Mmm-mm-nandi
Here’s a dilemma I never anticipated:
Every day, the pre-school children get a hot lunch cooked by some of our Itipini staff in the kitchen. There are two meals – rice, potatoes, and soup and umngqusho, a traditional Xhosa dish of samp (corn kernels) and beans. It’s actually quite an appealing menu even if the rice is always a bit clumpy and the samp and beans always burns to the bottom of the pot. While there’s only supposed to enough for the pre-school children, when the food is served a group of older children will generally show up and hope there is an extra plate for them.
I don’t have a lot to do with this part of Itipini but sometimes I find myself in the kitchen at lunchtime (funny how that happens) and when I do the women offer me food. They’re just being hospitable I know and a big part of me wants to accept a plate to acknowledge their hospitality and show them that I can be one of them too and eat the same food they do. But the other part of me knows that I can find my own lunch if need be while the older children hanging around outside cannot. So do I take the plate, accept the hospitality, integrate myself further into the community, and deny food to the quintessential “starving African child”? Or do I reject the plate and the hospitality and ensure some poor child gets fed?

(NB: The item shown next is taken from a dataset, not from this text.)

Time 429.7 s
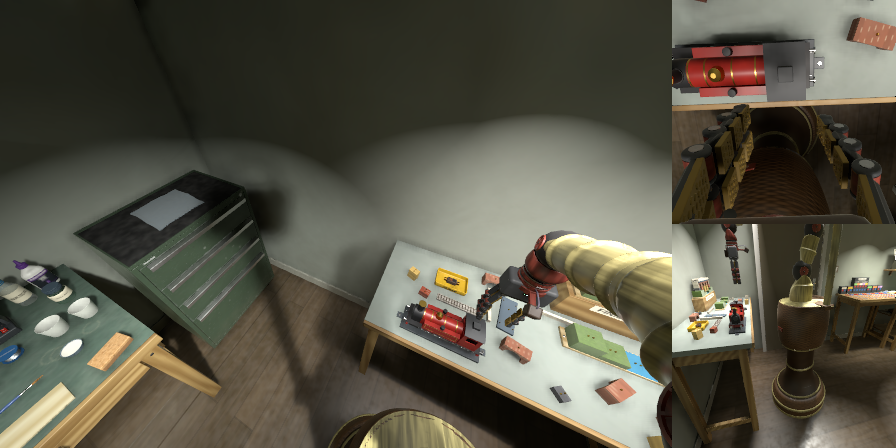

This is not much of a dilemma – give the food to the children! And that is mostly what I do, though I don’t do it in front of the cooks. I accept their plate (often piled with an extra big serving and sometimes served with a paper napkin, which no one else gets, and a second plate turned upside down on the first like it’s keeping the food warm), walk outside, find a child giving me a mournful look, and give it to them. Then, if there’s enough food, I wait a minute, walk back to the kitchen, and ask for more. And I repeat the process as long as I can and on some days have fed as many as three or four extra children. Sometimes, at the very end of the meal, I’ll take a few scoops for myself.

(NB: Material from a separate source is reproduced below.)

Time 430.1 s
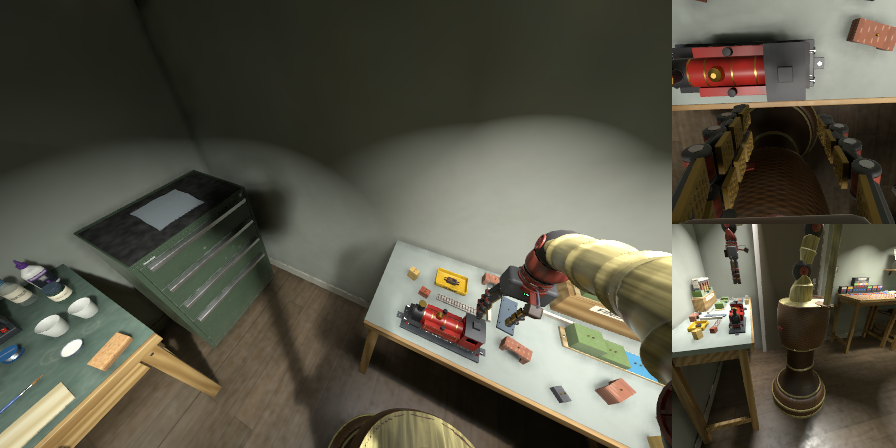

Well, actually that’s only what I do on a (ethically) good day. Some days, when there aren’t many children around or I can’t bear the longing look in the eyes of the older children, I stay in the kitchen and eat a plate of food with the cooks trying to avoid rationalizing why I deserve the food and others don’t. I like to think it is a casual and natural experience, just shooting the breeze with some chefs, but it is nothing of the sort, of course, because all the breeze-shooting is in Xhosa and I have nothing to contribute to the conversation (hard to believe, I know...).
I think the women were surprised when I first ate the food so I made sure to emphasize how much I liked it, which I could only do then by smiling, rubbing my stomach, giving a thumbs-up, and making an “mmm-mm” noise. Recently, I learned the Xhosa word for tasty, mnandi (MM-nan-di). I turned it into mmm-mm-nan-di, which didn’t earn nearly as many laughs as I thought it should, just stares and eye rolls that said, “Will he ever learn?” At least when I am done I can say, “ndiyabulela ngumngqusho” (or stumble over some approximation thereof) which means “I am grateful for the samp and beans.”